A1C result depends on the health of hemoglobin. A less common form of hemoglobin (variant) or unhealthy cells can give a false result.
- Unhealthy hemoglobin conditions affect A1C accuracy - sickle cell anemia, thalassemia, iron deficiency, blood transfusion, kidney failure, or a similar disease.
- Some hemoglobin variant causes A1C error. Most people with a hemoglobin variant does not have any symptoms, and unknowing carry it.
- Higher than actual a1c may be due to Uremia and acetylated hemoglobin (massive dose ingestion of salicylates).
- Kidney disease, liver disease, hemoglobinopathy, and recovery from blood loss decreases A1C number.
- Vitamins C and E supplementation reported lower A1C by inhibiting glycosylation.
- Low A1C has an association with Iron-deficiency anemia. Baseline HbA1c level in anemic patients was lower than that in the control group. Additionally, a significant increase in the patients' HbA1c levels after two months of anemia treatment. Reference: "Effect of Iron Deficiency Anemia on Hemoglobin A1c Levels." Ann Lab Med. 2012 Jan; 32(1):17-22.
- Low A1C found in diabetic and non-diabetic pregnant women due to short erythrocyte lifespan.

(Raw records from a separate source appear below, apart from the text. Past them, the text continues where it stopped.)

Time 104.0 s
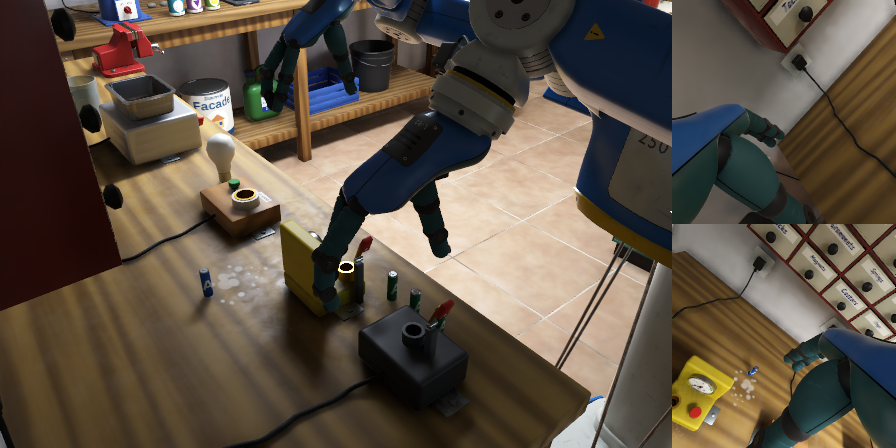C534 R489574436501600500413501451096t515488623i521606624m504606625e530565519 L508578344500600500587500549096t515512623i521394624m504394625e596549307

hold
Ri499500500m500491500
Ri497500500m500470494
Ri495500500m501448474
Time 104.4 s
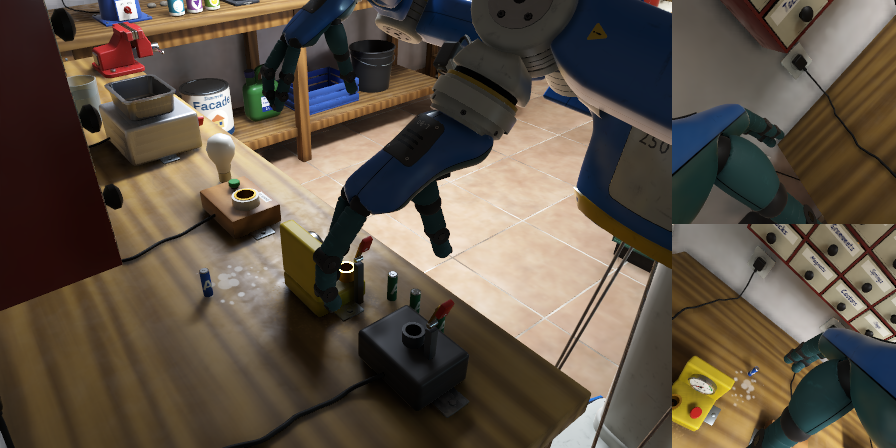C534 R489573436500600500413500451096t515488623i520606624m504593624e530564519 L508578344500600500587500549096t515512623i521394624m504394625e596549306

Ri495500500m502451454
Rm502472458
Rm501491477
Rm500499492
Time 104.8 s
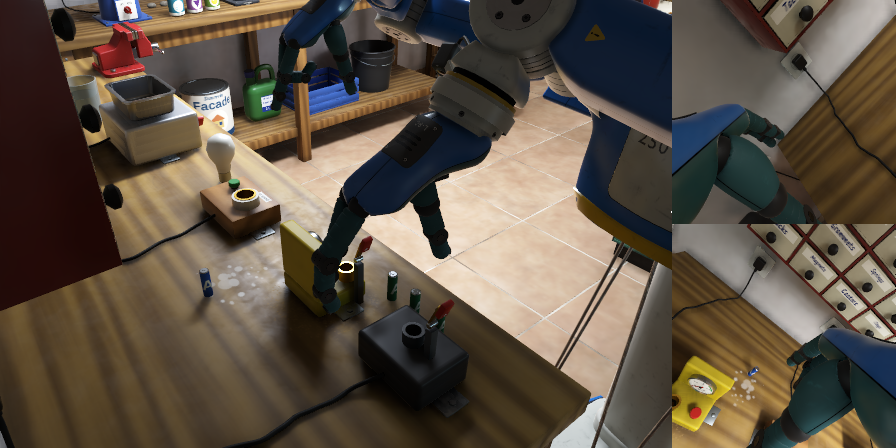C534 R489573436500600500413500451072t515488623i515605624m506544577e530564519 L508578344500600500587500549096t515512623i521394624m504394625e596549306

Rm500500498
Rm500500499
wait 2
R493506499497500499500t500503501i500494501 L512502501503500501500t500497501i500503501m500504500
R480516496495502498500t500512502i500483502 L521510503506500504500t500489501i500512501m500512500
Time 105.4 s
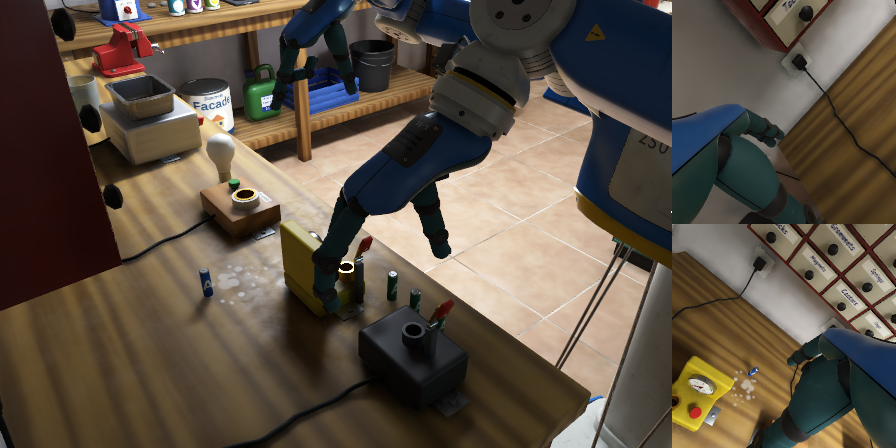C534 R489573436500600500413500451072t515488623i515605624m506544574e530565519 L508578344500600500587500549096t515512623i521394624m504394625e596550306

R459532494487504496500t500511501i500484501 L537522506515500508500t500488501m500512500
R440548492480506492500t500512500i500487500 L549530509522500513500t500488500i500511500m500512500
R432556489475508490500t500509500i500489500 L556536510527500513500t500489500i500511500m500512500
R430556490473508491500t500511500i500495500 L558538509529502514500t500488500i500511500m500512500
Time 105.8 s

- A1C accuracy can also report being influencing by vitamin C and E intake. To avoid errors, avoid taking these supplements for about 24 hours before the A1C test.
- Abnormal hemoglobin lifespan causes A1C error. If you have abnormal hemoglobin, then your HbA1C may be low in hemolytic anemia. The life span of RBC is short in hemolytic anemia so HbA1C may be on a lower side. In polycythemia and post-splenectomy patients where the red cell life is longer than usual. Thus HbA1C may be on the higher side. So be cautious when interpreting A1C results in these conditions.